On GPUs with 48GB VRAM like NVIDIA L40S, you may want to use the 70b model of Deepseek, i.e. |
Port forwarding
The login nodes of course have externally visible IP addresses, e.g. bwunicluster.scc.kit.edu
which get to resolved to one of the multiple login nodes.
Using the Secure shell ssh
one may forward a port from the login node to the compute node.
Of course, You may want to locally on Your laptop. Open another terminal and start the Secure shell using the port forwarding:
ssh -L 11434:uc2n520:11434 USERNAME@bwunicluster.scc.kit.edu Your OTP: 123456 Password:
You may check using whether this worked using Your local browser on Your Laptop:
Local programming
Now that You made sure You have access to the compute nodes GPU, you may develop on your local system:
python -m venv ollama_test source ollama_test/bin/activate python -m pip install ollama export OLLAMA_HOST=localhost
and call python
to run the following code:
import ollama response = ollama.chat(model='deepseek-r1', messages=[ { 'role': 'user', 'content': 'why is the sky blue?'},]) print(response)
You should now see DeepSeek's response regarding Rayleigh Scattering.
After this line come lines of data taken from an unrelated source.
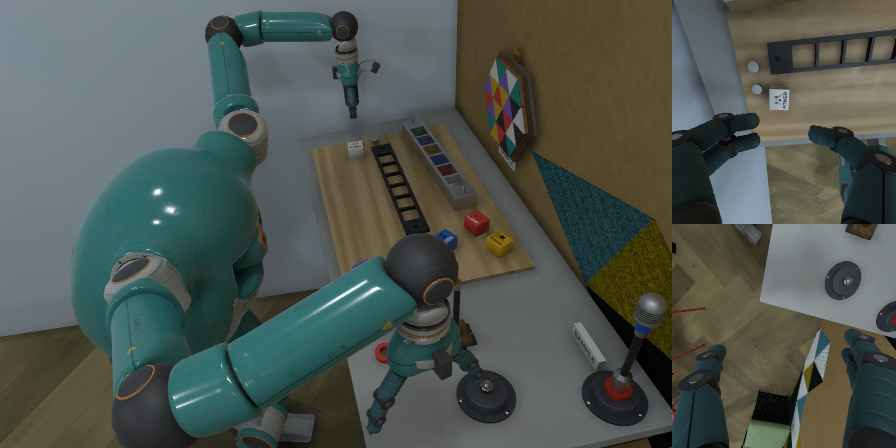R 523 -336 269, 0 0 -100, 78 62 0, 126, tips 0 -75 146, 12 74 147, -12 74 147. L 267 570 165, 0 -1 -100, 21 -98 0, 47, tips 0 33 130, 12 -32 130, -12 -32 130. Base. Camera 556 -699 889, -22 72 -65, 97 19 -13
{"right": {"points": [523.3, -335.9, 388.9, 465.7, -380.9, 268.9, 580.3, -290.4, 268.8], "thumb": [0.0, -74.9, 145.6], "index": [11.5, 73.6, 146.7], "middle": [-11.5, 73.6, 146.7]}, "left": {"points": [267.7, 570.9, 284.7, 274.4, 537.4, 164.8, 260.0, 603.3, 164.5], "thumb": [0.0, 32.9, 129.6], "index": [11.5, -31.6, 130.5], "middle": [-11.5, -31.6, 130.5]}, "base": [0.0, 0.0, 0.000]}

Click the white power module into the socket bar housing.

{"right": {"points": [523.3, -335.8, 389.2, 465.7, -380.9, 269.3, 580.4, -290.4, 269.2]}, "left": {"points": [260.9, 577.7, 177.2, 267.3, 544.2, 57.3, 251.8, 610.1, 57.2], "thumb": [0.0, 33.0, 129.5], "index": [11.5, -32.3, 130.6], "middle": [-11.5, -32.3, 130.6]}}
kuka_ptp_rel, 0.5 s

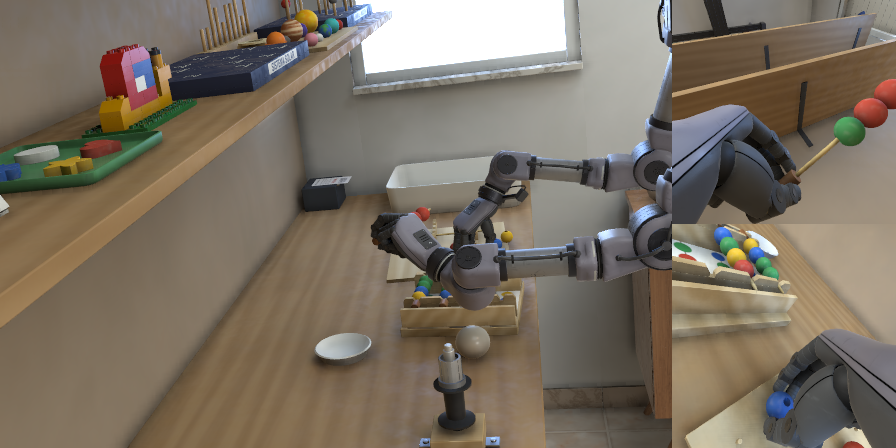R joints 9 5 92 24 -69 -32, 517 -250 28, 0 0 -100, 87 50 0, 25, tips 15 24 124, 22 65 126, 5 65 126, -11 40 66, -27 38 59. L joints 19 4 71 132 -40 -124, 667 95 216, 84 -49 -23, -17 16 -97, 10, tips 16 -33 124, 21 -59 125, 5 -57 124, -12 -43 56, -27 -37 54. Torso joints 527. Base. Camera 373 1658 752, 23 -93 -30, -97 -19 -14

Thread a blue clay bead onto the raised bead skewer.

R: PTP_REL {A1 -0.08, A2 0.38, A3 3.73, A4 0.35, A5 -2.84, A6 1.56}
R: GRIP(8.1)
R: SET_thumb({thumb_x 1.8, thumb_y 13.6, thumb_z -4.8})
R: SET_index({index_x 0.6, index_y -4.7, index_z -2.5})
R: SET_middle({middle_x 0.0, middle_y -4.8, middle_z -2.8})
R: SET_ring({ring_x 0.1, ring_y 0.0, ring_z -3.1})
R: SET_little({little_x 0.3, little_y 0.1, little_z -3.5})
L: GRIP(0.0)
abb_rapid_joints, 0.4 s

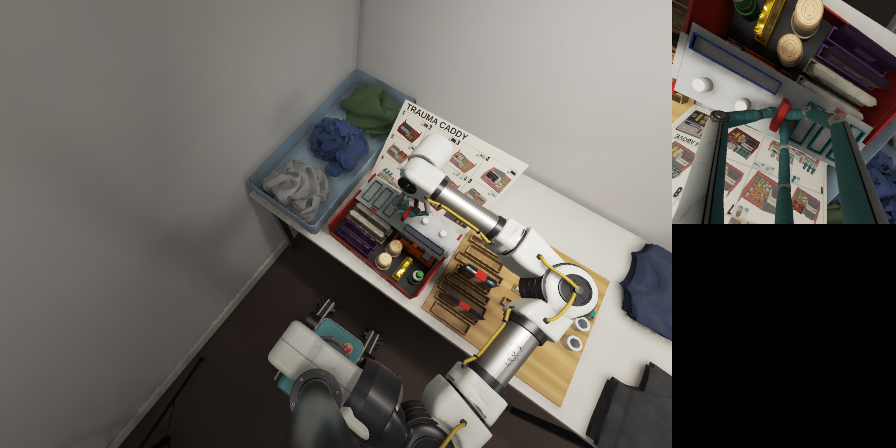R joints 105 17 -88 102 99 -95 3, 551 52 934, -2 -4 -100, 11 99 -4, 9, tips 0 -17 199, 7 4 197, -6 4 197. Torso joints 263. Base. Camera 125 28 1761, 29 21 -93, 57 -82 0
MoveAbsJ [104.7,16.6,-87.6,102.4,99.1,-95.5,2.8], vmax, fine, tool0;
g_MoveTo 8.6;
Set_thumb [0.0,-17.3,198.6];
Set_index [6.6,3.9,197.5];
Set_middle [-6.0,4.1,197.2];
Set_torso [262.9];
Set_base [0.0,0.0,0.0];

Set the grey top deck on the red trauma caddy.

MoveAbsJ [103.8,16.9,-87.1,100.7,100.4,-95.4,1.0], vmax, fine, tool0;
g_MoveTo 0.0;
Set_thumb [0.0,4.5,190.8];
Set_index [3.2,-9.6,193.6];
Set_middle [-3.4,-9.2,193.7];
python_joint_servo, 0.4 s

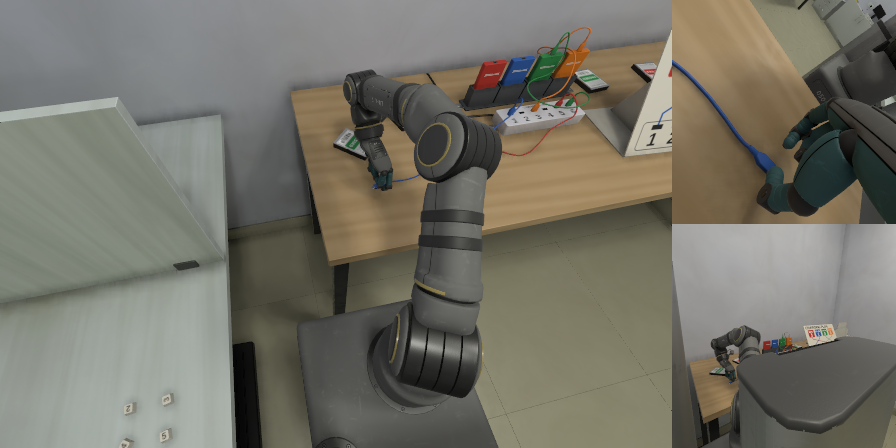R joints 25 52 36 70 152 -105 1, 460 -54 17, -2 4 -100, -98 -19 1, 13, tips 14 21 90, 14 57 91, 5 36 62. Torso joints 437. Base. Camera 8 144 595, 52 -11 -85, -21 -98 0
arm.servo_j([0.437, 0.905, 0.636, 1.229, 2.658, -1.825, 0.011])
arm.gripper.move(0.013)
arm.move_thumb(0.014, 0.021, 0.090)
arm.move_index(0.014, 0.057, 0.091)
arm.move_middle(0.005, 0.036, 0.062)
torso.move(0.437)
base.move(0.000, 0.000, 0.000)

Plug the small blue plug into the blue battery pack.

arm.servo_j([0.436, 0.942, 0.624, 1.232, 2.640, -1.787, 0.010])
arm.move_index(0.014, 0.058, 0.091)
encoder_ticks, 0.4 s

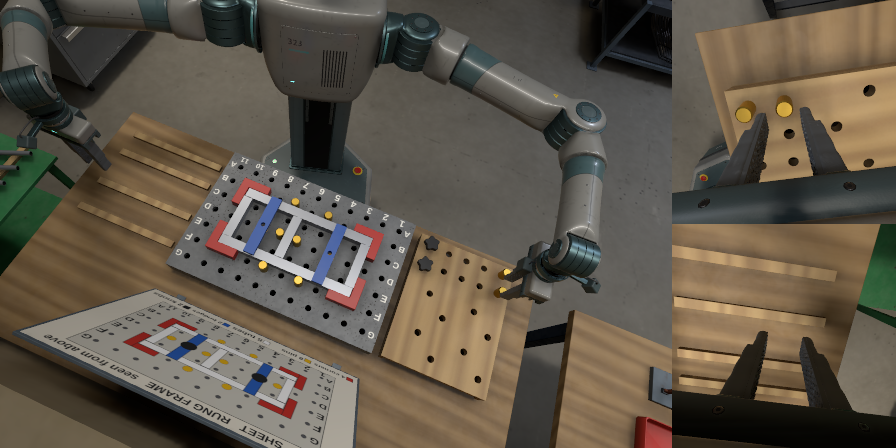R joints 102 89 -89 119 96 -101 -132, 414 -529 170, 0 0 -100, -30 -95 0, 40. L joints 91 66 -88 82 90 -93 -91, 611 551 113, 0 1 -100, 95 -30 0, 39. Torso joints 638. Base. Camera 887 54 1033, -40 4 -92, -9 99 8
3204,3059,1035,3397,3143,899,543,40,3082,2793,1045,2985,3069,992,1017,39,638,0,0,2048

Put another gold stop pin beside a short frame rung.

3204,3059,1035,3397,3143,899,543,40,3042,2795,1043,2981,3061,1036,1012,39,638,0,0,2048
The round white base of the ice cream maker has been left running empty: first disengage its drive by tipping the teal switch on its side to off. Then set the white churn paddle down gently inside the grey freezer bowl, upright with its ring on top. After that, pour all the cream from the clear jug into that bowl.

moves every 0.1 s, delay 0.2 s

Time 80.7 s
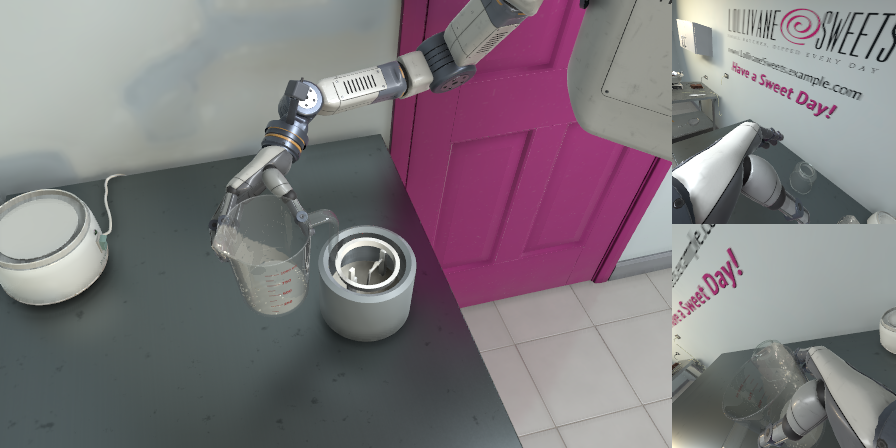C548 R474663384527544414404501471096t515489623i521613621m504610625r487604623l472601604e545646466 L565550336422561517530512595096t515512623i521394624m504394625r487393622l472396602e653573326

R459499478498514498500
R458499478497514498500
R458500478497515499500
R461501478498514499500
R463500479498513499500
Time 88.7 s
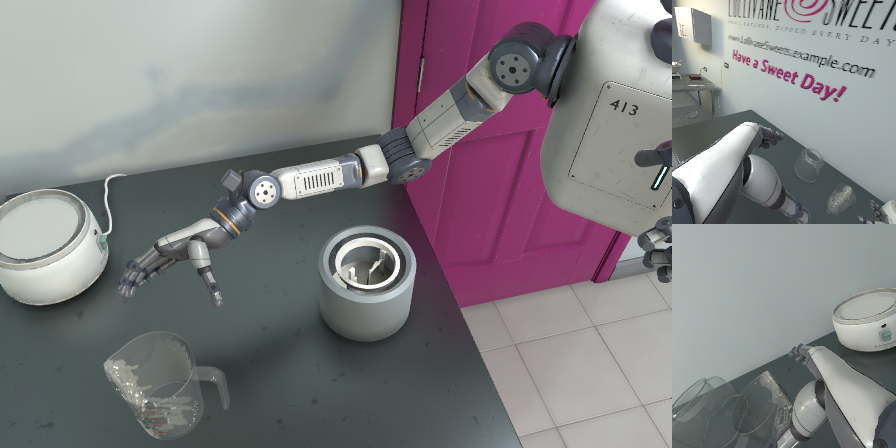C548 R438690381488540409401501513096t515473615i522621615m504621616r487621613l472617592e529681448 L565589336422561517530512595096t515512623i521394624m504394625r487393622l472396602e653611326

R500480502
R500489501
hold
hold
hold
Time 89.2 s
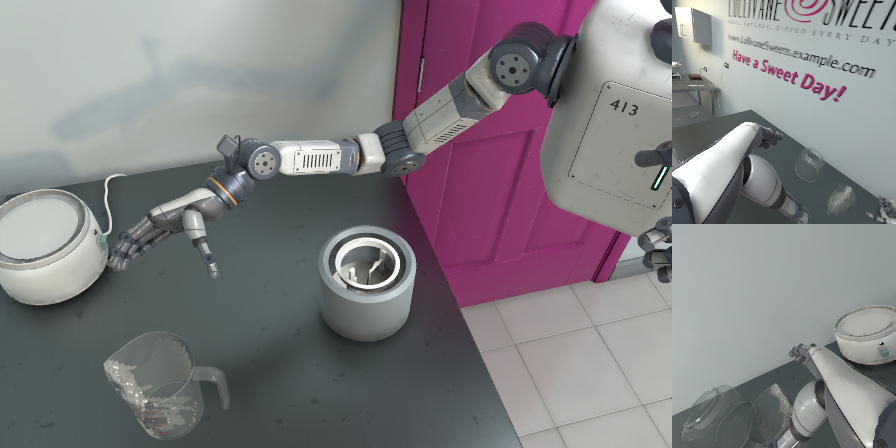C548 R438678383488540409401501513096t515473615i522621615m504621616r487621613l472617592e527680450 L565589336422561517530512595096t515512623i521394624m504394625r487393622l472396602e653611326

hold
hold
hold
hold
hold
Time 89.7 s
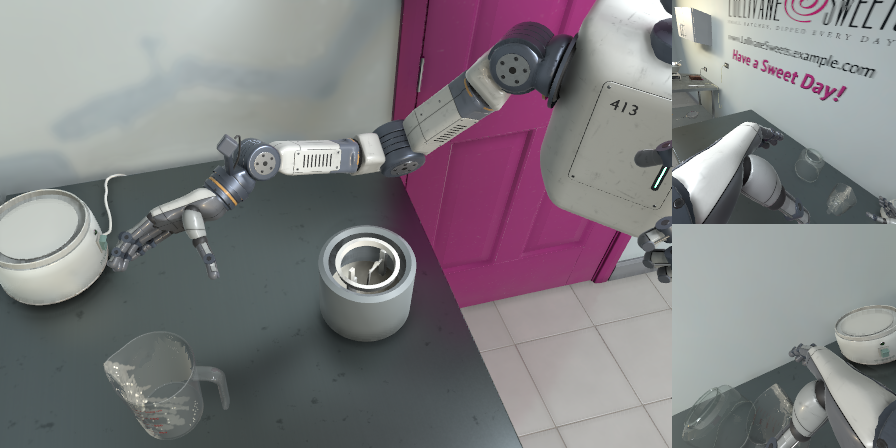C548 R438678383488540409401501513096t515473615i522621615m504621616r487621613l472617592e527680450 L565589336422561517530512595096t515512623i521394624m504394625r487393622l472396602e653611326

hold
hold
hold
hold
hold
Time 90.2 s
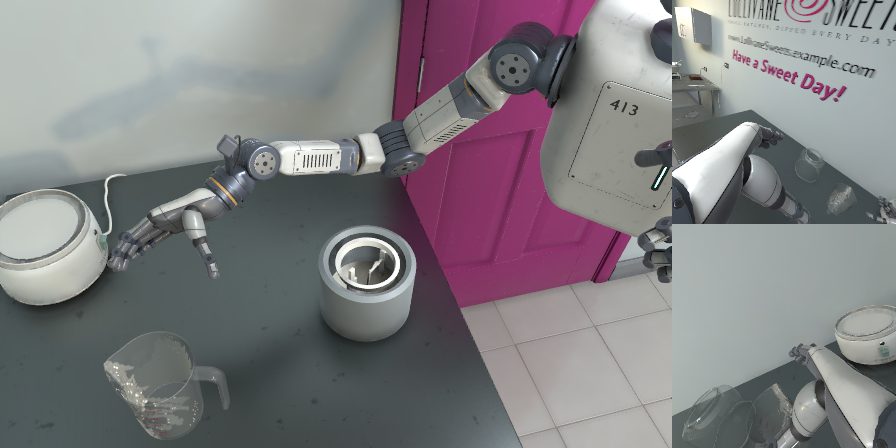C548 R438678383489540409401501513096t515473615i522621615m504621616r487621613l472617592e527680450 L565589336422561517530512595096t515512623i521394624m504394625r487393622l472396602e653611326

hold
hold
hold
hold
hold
On the compute node, You will see the computation:
Enjoy!
Best Practice
Running interactively is generally not a good idea, especially not with very large models. Better submit Your job with mail notification, here file ollama.slurm
:
#!/bin/bash #SBATCH --partition=gpu_h100 # bwUniCluster3, for DACHS: gpu8 #SBATCH --gres=gpu:h100:4 # bwUniCluster3, for DACHS: gpu:h100:8 #SBATCH --ntasks-per-node=96 # considering bwUniCluster3 AMD EPYC9454, same on DACHS #SBATCH --mem=500G # considering bwUniCluster3 768GB, enough on DACHS #SBATCH --time=2:00:00 # Please be courteous to other users #SBATCH --mail-type=BEGIN # Email when the job starts #SBATCH --mail-user=my@mail.de # Your email address module load cs/ollama # Load the the export OLLAMA_HOST=0.0.0.0 # Serve on global interface export OLLAMA_KEEP_ALIVE=-1 # Do not unload model (default is 5 minutes) ollama serve
After starting the SSH for portforwarding or on the login-node after setting export OLLAMA_HOST=
to the allocated node (see output of squeue
):
ollama run deepseek-r1:671b >>> /? # Shows the help >>> /? shortcuts # Shows the keyboard shortcuts >>> /show # Show information regarding model, prompt >>> What is log(e)? # Returns explanation of logarithm under the assumption of base 10 and the natural logarithm including LaTeX Math notation.